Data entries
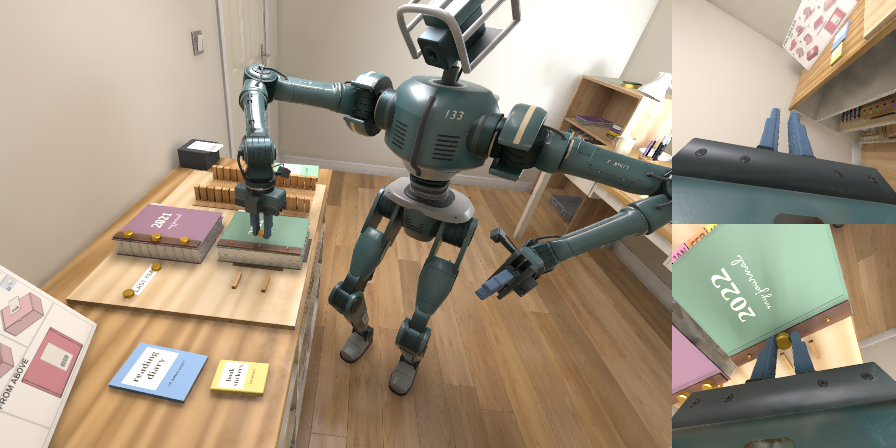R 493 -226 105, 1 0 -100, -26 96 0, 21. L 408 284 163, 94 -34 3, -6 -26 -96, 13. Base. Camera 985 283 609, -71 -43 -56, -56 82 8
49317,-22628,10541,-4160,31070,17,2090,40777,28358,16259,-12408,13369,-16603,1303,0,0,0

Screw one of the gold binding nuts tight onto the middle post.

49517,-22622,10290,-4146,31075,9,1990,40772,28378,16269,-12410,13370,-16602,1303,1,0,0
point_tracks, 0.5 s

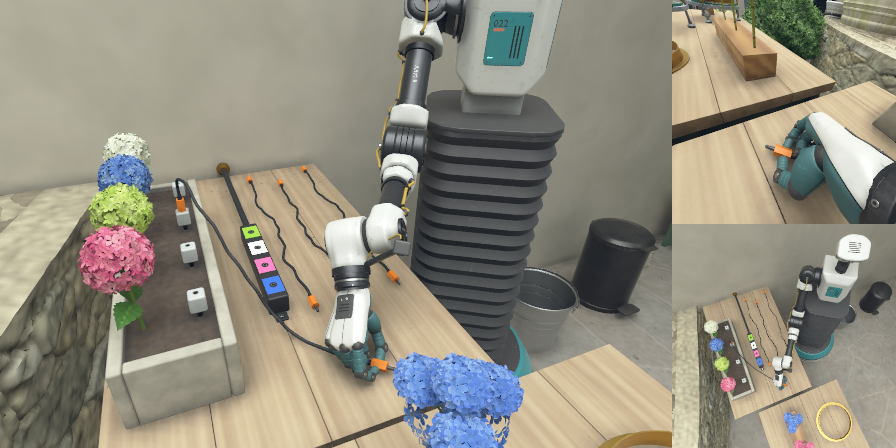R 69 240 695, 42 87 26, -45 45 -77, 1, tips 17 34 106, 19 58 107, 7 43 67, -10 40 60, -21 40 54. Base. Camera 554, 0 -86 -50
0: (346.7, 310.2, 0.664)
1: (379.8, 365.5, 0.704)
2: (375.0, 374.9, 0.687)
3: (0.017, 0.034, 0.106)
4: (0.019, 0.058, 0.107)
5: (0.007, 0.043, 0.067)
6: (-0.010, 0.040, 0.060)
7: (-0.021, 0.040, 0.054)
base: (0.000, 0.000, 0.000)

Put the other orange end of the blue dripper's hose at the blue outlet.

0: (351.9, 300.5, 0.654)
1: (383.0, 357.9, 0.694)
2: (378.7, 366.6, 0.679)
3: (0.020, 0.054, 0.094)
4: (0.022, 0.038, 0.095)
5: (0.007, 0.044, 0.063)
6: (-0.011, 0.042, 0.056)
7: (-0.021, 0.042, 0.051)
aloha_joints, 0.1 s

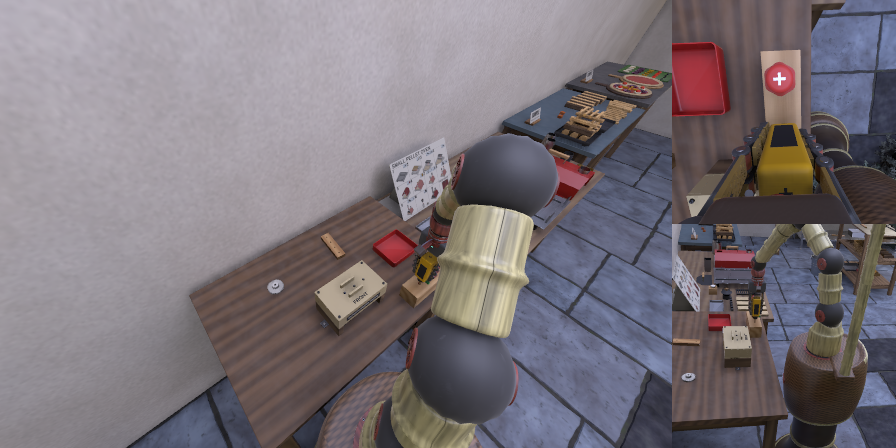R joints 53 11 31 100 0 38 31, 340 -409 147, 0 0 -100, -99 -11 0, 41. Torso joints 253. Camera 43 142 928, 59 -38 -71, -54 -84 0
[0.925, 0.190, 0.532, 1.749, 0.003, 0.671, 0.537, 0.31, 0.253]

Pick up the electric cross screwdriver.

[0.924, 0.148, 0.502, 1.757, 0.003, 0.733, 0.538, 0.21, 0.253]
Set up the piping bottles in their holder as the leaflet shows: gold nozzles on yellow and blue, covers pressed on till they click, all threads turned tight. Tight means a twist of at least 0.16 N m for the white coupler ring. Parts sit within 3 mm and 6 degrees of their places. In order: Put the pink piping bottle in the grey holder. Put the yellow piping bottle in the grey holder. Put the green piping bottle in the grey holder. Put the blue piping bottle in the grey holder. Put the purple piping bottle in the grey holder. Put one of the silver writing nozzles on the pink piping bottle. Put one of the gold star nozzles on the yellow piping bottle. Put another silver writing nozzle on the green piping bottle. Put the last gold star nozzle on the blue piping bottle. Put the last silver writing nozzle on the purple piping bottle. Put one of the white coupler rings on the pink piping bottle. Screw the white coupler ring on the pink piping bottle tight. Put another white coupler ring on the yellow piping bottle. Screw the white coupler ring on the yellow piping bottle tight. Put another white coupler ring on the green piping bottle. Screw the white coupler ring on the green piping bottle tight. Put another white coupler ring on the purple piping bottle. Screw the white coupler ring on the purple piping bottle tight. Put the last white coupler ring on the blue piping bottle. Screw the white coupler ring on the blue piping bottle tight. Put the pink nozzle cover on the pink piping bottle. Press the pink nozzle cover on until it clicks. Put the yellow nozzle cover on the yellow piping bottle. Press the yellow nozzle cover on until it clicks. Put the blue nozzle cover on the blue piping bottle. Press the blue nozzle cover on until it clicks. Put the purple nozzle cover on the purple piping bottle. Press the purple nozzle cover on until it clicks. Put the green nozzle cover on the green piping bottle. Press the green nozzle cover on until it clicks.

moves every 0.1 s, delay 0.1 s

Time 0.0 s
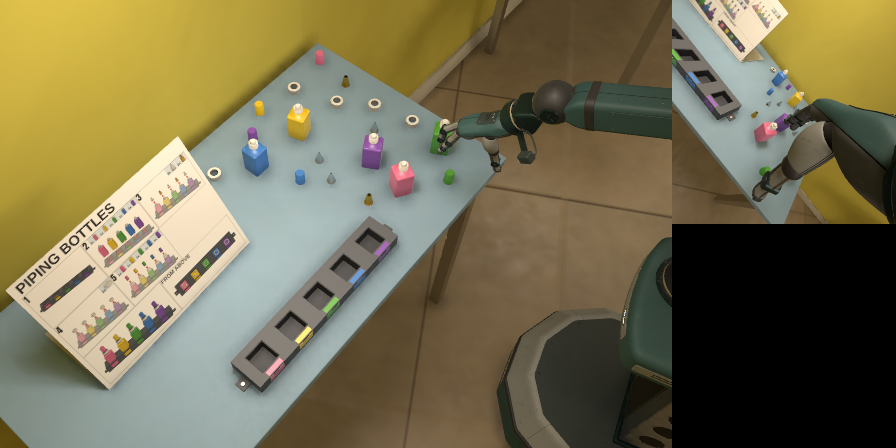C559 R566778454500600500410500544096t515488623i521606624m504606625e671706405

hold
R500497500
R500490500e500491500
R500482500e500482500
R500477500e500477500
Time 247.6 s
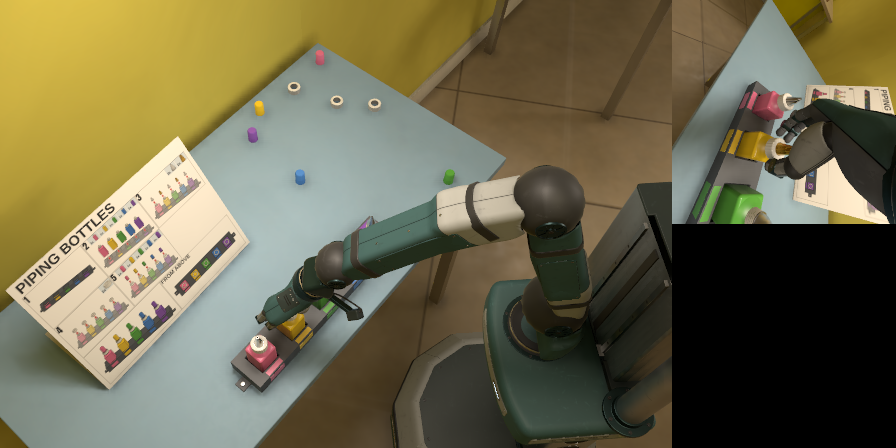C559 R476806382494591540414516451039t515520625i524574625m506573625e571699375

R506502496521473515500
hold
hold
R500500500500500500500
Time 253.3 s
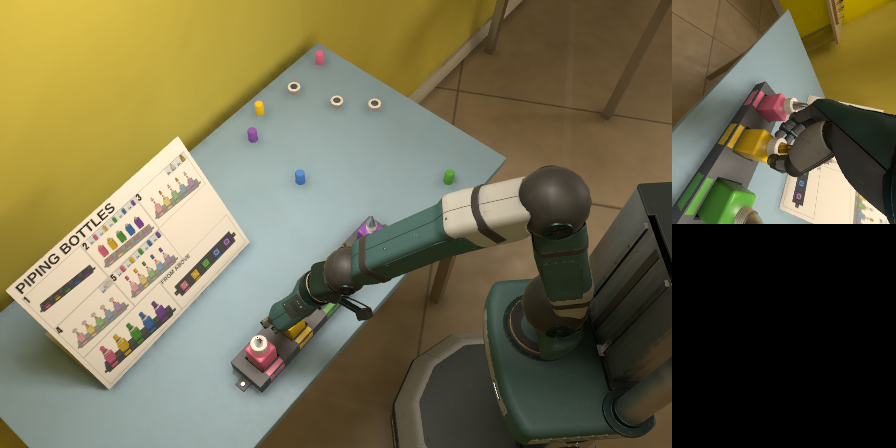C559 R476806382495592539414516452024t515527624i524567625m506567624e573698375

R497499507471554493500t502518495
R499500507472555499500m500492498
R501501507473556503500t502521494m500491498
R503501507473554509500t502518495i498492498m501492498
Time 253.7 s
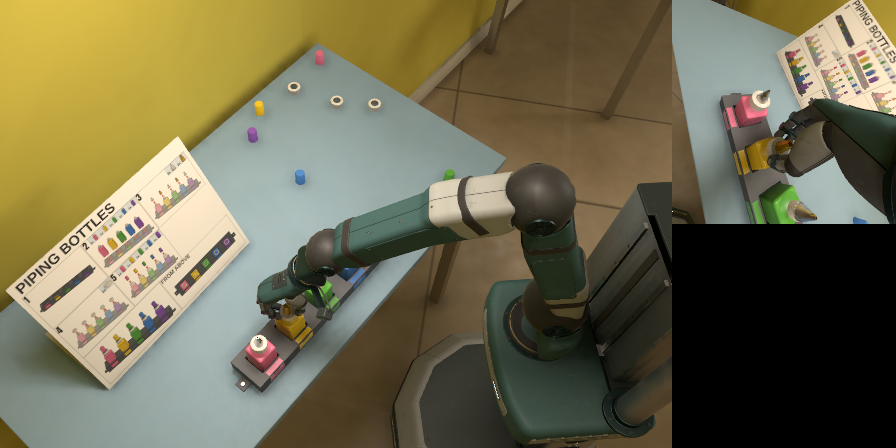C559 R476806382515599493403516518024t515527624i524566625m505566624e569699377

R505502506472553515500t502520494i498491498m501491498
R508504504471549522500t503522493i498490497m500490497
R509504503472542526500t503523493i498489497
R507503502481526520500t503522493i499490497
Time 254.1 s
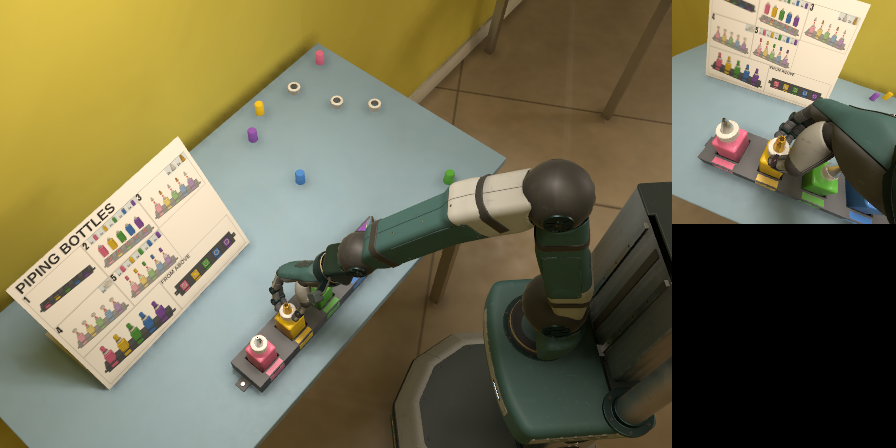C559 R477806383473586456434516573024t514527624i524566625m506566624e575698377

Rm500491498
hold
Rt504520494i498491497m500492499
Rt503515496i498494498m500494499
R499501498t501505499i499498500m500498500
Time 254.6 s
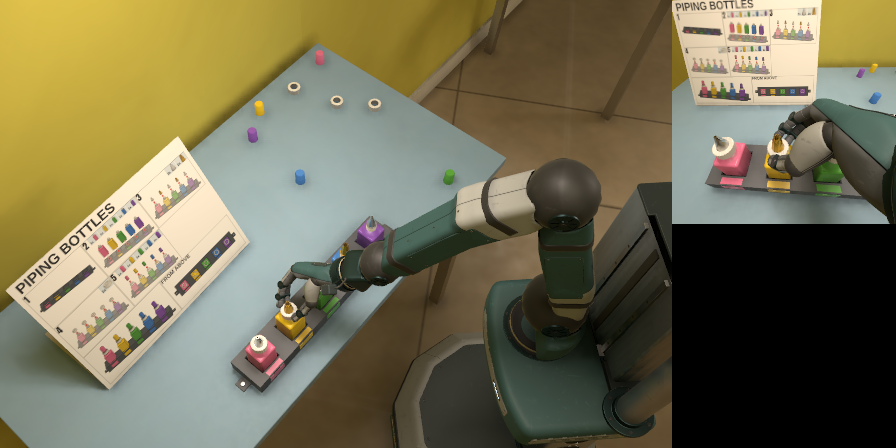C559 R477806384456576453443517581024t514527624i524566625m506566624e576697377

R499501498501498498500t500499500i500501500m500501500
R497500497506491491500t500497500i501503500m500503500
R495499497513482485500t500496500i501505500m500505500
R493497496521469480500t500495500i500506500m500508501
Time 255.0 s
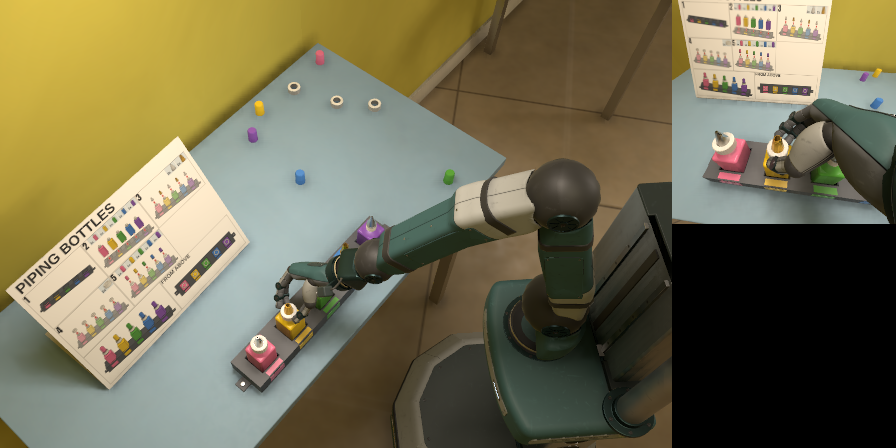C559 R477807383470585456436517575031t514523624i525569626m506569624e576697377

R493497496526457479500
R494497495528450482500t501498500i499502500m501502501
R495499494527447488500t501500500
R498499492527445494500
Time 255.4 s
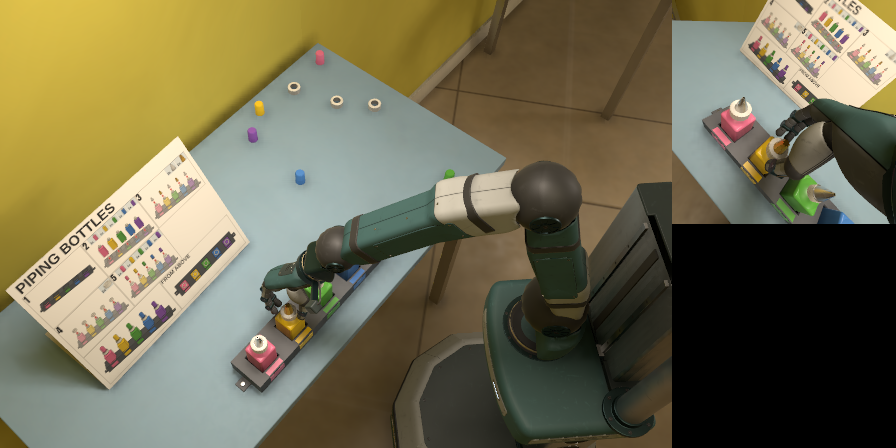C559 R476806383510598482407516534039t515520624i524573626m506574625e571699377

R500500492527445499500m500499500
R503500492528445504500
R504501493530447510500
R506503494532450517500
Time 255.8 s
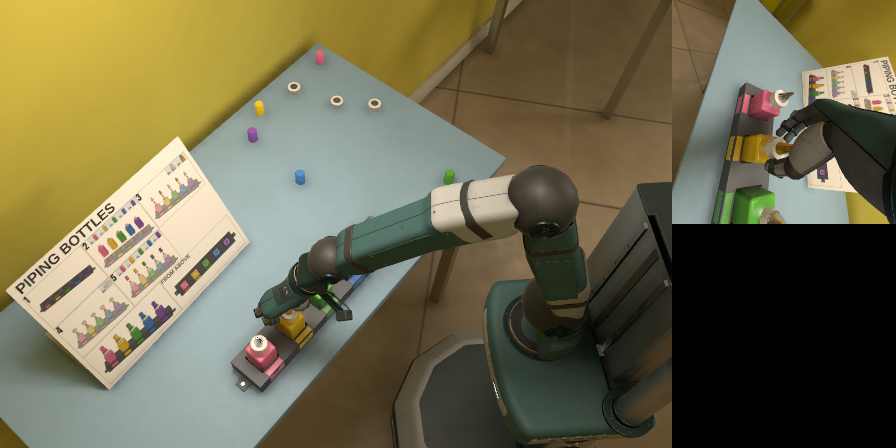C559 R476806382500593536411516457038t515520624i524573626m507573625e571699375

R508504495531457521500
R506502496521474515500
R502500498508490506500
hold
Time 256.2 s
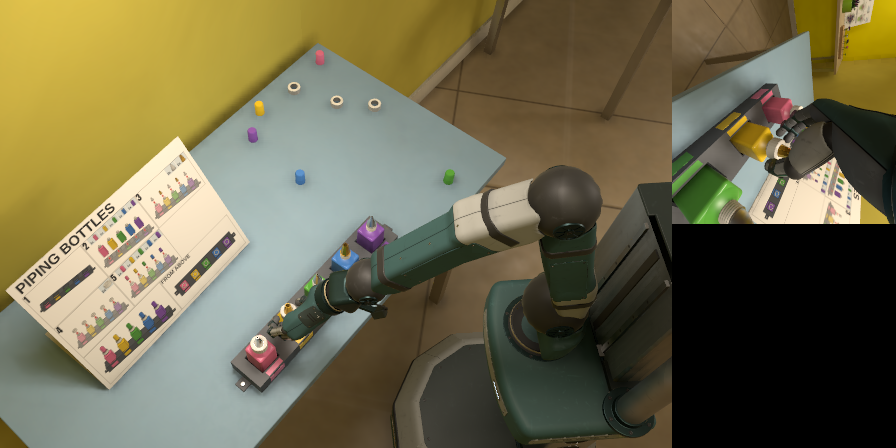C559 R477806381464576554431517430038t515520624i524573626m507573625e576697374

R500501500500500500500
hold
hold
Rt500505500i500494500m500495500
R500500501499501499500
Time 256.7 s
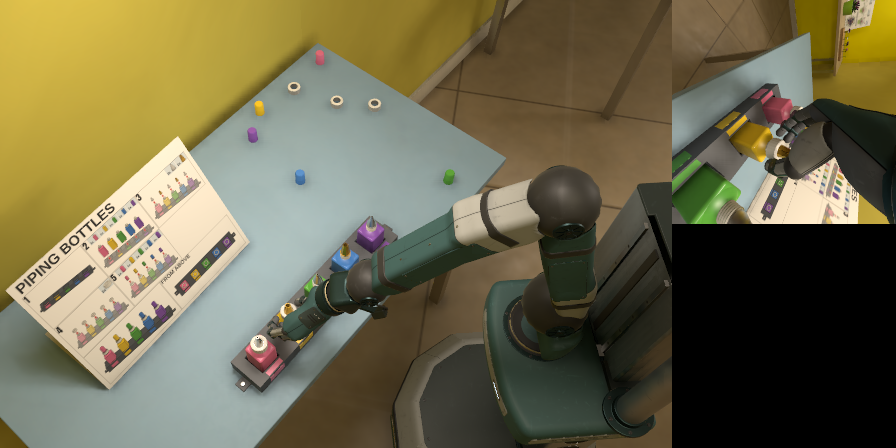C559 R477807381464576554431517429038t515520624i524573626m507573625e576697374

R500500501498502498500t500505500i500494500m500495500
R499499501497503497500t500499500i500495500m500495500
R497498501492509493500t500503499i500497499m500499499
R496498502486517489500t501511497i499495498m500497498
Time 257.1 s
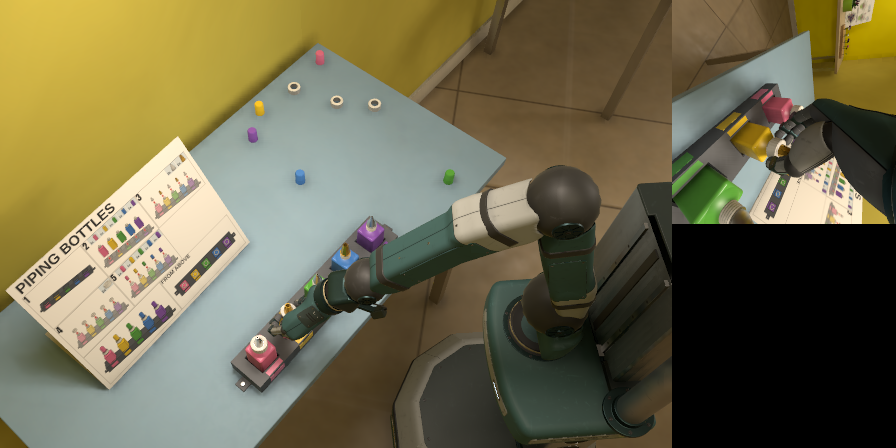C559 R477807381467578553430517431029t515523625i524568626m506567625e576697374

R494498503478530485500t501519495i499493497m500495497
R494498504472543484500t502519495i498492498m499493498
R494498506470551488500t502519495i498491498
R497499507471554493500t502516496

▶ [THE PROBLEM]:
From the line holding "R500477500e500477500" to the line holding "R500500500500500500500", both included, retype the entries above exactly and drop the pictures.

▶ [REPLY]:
R500477500e500477500
Time 247.6 s
C559 R476806382494591540414516451039t515520625i524574625m506573625e571699375

R506502496521473515500
hold
hold
R500500500500500500500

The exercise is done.